Legal basis for processing personal data
Identify and document the legal basis for processing data. Under the GDPR some individuals’ rights will be modified depending on the legal basis for processing their personal data. For example, where consent is the legal basis, an individual has a stronger right to have their data deleted. This legal basis will have to be explained in a privacy notice and when a subject access request is answered. Organisations should take legal advice on the appropriate basis for processing data.
Alternative bases include:
- performance of a contract to which the person is a party,
- compliance with a legal obligation to which the controller is subject,
- to protect the vital interests of the person,
- for the controller’s (or a third party’s – such as the processor’s) legitimate interests.
Review how consent is sought, obtained and recorded, and whether this remains the most appropriate legal basis (as above). Under the GDPR both consent (including explicit consent) need to be freely given, specific, informed and unambiguous. It needs some form of clear affirmative action. Silence, pre-ticked boxes or inactivity no longer constitute consent. It also needs to be verifiable and an individual has the right to withdraw consent at any time.
Consider whether parental or guardian consent is required for processing personal data of children (under age 16 although EU Member States can reduce this to age 13). This is more likely to impact social networking service providers.
Review procedures for detecting, reporting and investigating a personal data breach. The GDPR requires organisations to report breaches (within 72 hours) where the individual is likely to suffer some form of damage (such as identity theft or a confidentiality breach) and notify the individual whose data has been breached (e.g. where it might leave them open to financial loss). Failure to report a breach when required could result in a fine as well as a fine for the breach itself.

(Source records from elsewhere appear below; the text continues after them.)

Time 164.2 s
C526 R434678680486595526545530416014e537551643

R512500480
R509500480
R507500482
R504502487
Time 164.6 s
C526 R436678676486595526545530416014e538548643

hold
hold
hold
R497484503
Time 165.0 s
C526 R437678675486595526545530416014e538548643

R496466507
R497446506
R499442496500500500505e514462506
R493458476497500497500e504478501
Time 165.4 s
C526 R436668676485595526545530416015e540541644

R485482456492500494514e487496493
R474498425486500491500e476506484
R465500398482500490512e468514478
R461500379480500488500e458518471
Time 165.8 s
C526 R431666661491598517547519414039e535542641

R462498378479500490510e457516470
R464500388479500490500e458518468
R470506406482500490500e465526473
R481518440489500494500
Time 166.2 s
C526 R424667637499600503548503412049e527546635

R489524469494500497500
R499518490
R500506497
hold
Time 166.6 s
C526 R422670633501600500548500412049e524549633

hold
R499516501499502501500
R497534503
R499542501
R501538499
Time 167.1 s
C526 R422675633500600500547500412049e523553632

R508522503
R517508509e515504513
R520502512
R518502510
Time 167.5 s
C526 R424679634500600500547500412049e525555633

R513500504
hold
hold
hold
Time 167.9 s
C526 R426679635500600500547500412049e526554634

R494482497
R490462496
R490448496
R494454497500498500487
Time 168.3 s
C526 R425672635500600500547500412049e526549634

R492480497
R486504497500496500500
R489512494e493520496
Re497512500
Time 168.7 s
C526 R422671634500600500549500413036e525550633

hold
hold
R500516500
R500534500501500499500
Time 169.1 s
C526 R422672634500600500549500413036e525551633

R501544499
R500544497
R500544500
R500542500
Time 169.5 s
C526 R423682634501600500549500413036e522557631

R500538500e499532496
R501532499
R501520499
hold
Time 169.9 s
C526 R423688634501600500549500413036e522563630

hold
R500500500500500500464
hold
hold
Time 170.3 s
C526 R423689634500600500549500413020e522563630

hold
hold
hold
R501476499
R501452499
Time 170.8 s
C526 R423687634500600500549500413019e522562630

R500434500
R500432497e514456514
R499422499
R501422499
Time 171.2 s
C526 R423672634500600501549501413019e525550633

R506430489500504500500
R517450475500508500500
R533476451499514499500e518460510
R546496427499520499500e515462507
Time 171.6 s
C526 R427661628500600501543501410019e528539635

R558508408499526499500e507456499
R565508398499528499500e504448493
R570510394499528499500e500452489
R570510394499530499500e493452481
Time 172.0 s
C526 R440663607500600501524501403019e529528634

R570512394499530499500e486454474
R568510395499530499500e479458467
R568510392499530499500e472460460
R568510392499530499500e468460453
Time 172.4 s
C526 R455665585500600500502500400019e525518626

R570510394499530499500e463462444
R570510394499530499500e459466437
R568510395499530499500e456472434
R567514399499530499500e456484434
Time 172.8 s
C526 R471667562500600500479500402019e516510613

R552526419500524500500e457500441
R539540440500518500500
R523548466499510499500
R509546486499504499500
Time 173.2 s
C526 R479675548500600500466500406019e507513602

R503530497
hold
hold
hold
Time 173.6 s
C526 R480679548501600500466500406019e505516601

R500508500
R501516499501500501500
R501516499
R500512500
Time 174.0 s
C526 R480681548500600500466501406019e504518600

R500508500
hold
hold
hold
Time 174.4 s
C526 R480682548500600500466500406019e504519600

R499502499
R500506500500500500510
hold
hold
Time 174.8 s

The maximum fines under the GDPR are 20 million euros for serious breaches (or 4% of annual worldwide turnover for commercial entities if higher) and 10 million euros for breaches of lesser provisions (or 2% of annual worldwide turnover if higher).
Data Protection Impact Assessments
Consider the requirements for these assessments, for instance, where a new technology is being deployed and this is a high-risk situation. A Data Protection Impact Assessment is an assessment of the impact of the processing operations on the protection of personal data and allows an organisation to identify and fix problems at an early stage.
Data Protection Officers
Consider whether a Data Protection Officer needs to be appointed. This is more likely to impact public authorities whose activities involve the regular and systematic monitoring of people on a large scale. The GDPR requires that a Data Protection Officer has professional experience and knowledge of data protection law.
Consider mapping out where in the world significant decisions about data processing take place. Understand the restrictions imposed by the GDPR on the transfer of personal data outside the European Union. Adequate safeguards must be provided.
Conduent HR Services
A working party has been established to consider the impact of the GDPR on Conduent HR Services in our role as controllers and processers of personal data on behalf of our clients. We are actively preparing for the new legislation by taking the actions, as appropriate, set out above. We are also reviewing and updating our contracts with clients and other third parties to ensure that we are compliant by 25 May 2018. Your consultant will be in touch to discuss this in due course.